L'Alitalia è l'azienda più sindacalizzata d'Italia, contiene 43 sigle sindacali, e sono sindacalizzati il 78% tra gli assistenti di volo e l'87% dei piloti. Nel 2006 mentre tutti i contribuenti italiani ogni giorno tiravano fuori dalle loro tasche 2,5 milioni circa di euro, i dipendenti hanno fatto scioperi che, in totale, hanno causato 111 milioni di mancati introiti, e su tutto questo scempio i sindacati non hanno battuto ciglio. Privilegi che si sommano nel campo sindacale ai loro colossali organici con migliaia di dipendenti pagati dal contribuente, privilegi che hanno creato l'immenso patrimonio immobiliare, largamente detassato e i vantaggi e privilegi con i centri servizi, con i patronati etc. che lavorano in gran parte in regime di monopolio.

E allora di questo passo non ci si deve meravigliare se sprechi e privilegi dilaghino ovunque sia possibile realizzarli, quando questo esempio viene dall'alto. Risolvere i problemi dei privilegi legali ed illegali esistenti è dunque una emergenza nazionale ben maggiore di quella dei rifiuti di Napoli e dell'Alitalia e andrebbe affrontata con urgenza, tenendo conto anche tutto questo rovina l'immagine del paese. Ma per le ragioni sopra riportate, questa emergenza nessun governo ha avuto il coraggio di metterla nel suo programma e quindi non solo non sarà mai affrontata, ma neppure nessuno dei politici avra' mai l'intenzione di toccare questo sistema che garantisce saldamente la prosperità della partitocrazia.

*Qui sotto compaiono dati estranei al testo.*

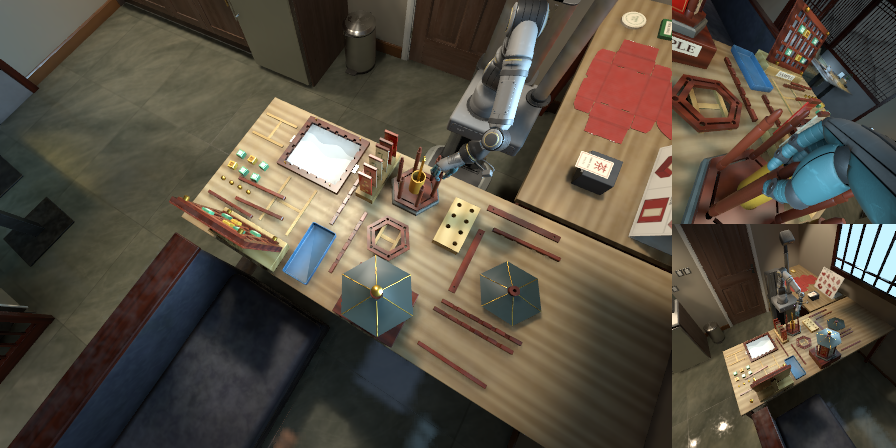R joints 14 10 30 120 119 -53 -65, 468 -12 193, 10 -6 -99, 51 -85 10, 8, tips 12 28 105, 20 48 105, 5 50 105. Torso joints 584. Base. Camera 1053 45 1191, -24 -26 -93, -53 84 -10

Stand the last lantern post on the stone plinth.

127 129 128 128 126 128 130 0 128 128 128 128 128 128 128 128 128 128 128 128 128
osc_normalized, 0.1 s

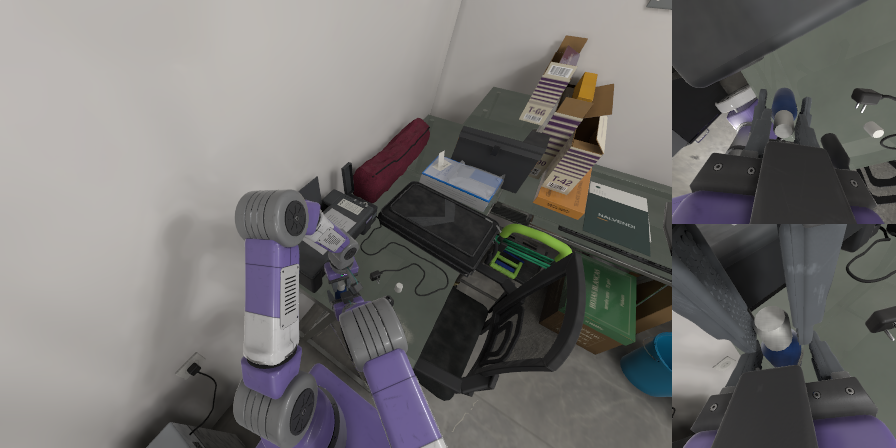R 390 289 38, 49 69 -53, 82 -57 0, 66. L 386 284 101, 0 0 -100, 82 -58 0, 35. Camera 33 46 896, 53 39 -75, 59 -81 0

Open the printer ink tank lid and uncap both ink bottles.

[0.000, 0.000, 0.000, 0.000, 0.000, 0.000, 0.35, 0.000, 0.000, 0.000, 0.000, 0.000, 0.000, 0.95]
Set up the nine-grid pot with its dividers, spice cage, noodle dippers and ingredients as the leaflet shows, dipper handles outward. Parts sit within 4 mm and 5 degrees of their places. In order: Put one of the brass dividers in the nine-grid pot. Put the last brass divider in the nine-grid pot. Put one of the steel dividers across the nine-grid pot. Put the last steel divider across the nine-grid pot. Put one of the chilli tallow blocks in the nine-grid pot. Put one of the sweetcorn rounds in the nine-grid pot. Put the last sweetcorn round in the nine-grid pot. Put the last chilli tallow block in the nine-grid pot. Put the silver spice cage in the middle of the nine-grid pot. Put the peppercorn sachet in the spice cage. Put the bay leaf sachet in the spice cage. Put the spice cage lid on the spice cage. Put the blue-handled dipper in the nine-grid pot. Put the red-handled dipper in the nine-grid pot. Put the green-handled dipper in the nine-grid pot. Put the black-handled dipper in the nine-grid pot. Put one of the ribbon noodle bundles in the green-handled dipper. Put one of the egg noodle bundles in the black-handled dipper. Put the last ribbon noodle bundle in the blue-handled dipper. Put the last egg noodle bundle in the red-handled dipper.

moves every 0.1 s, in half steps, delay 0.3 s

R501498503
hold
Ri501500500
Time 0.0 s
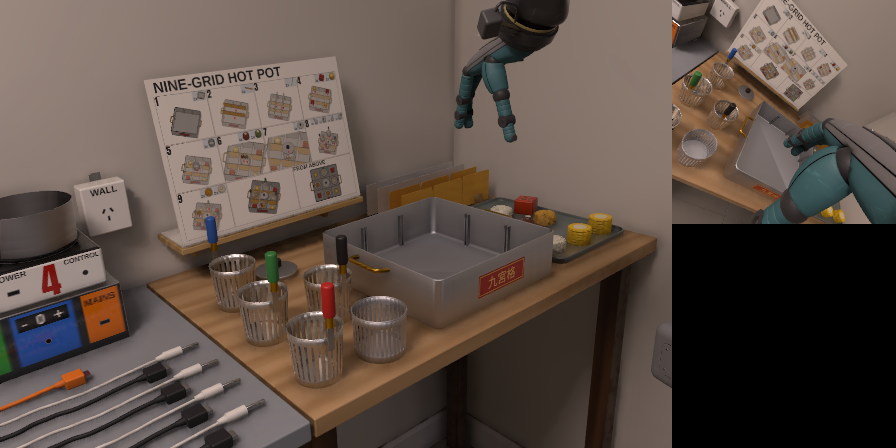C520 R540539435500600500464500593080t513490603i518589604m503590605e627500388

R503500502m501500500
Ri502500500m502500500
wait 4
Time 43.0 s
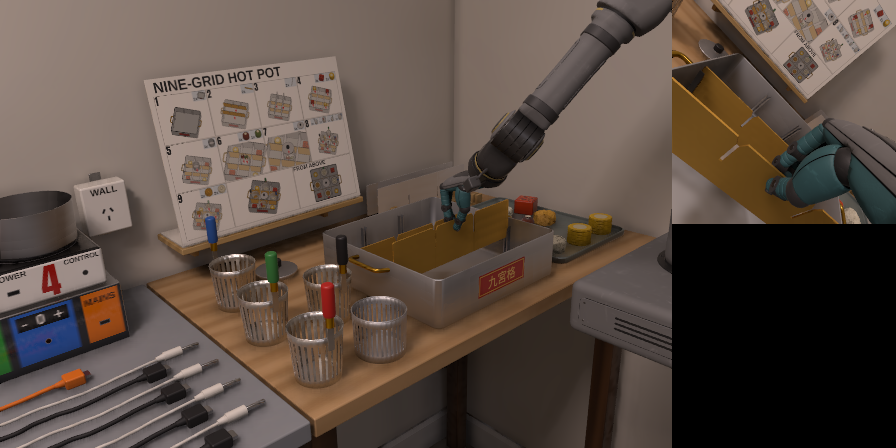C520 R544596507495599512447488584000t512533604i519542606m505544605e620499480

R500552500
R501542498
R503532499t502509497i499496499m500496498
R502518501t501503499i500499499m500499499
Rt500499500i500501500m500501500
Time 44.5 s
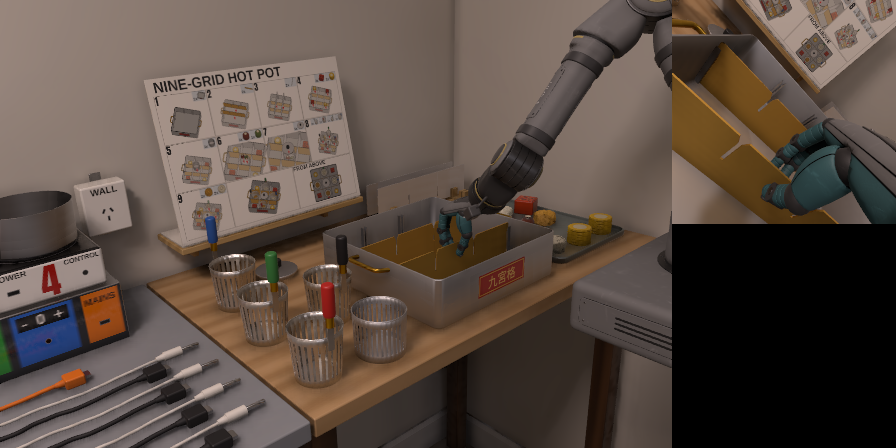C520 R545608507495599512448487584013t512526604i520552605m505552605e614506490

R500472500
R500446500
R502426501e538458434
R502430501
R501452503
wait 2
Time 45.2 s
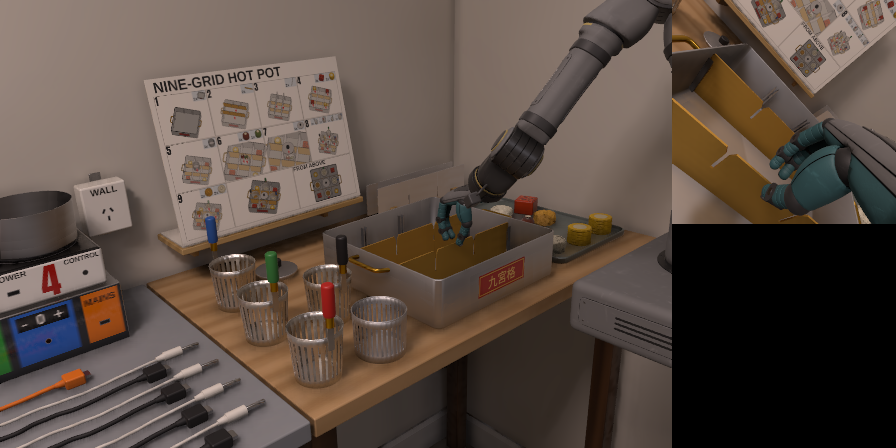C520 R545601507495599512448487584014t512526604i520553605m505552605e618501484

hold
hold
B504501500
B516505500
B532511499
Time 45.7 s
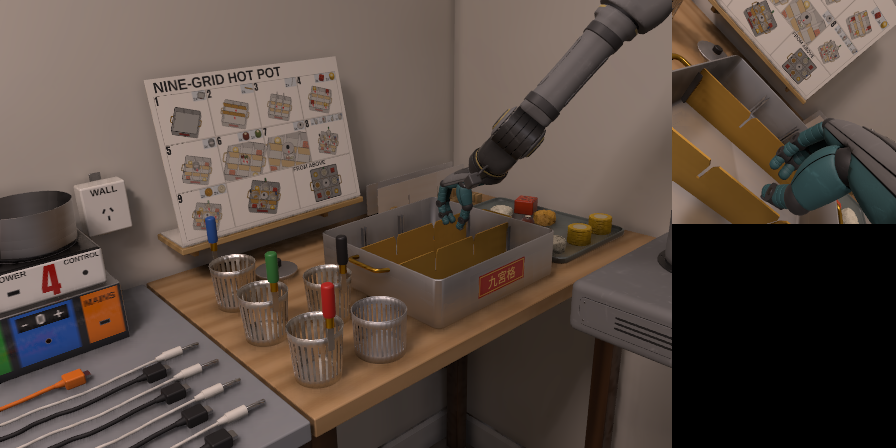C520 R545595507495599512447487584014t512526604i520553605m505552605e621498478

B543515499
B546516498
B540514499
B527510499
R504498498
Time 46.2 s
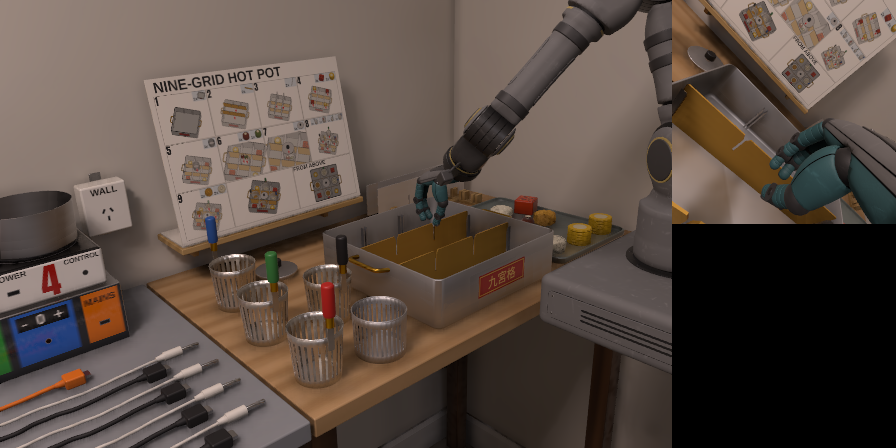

La nuda verità è che questa è costituita da persone alle quali non importa nulla del risultato perché mirano egoisticamente al guadagno,a occupare cariche, ad acquisire potere. E tutto questo è possibile perché le stesse persone pretendono di governarci distinguendosi per la loro avidità, intrigando in ogni angolo della struttura paese.

Un programma di governo che sanasse questa emergenza sarebbe veramente in grado di far voltare pagina alla storia d'Italia.